In order to reflect the global performance of these methods, we also present error-to-time curves for every video pair, as shown in Figure 6. We see that our method produces the best results, and our error curves are mainly below the curves of two comparison methods. The proposed framework has the ability to achieve a higher precision and stabilize at this level more often than the global registration methods.

Then, we encounter two questions: why are the registration errors still important? Why are our error curves not smooth?

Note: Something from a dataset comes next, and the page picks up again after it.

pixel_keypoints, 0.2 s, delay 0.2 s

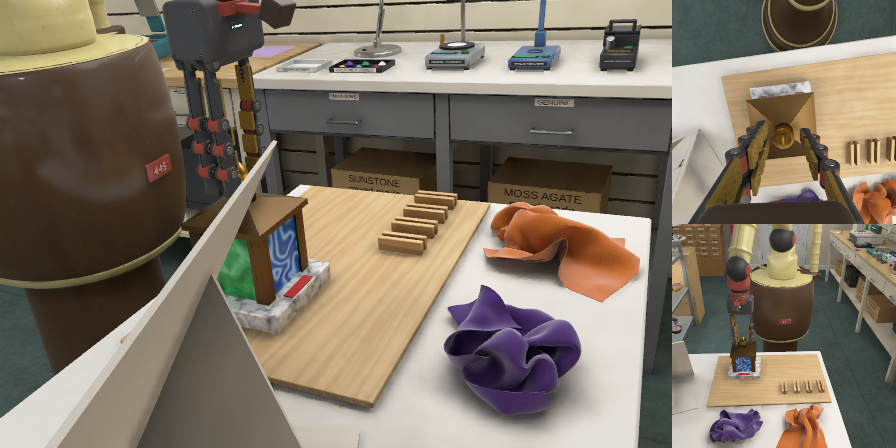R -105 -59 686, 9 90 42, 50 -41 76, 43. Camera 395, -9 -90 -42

There are two simple answers to these questions. The first one is the occlusion. Our framework is able to process slight partial occlusion. However, when a target is seriously occluded by others, the framework may identify all as one target, and calculate only one homography for these targets. As a result, the registration is not accurate. Serious occlusion is frequently happening throughout each sequence, which leads to the high overlap errors and the fluctuation of registration errors. Registration results on some occlusion frames occurred in OTCBVS-1 are presented in Figure 7.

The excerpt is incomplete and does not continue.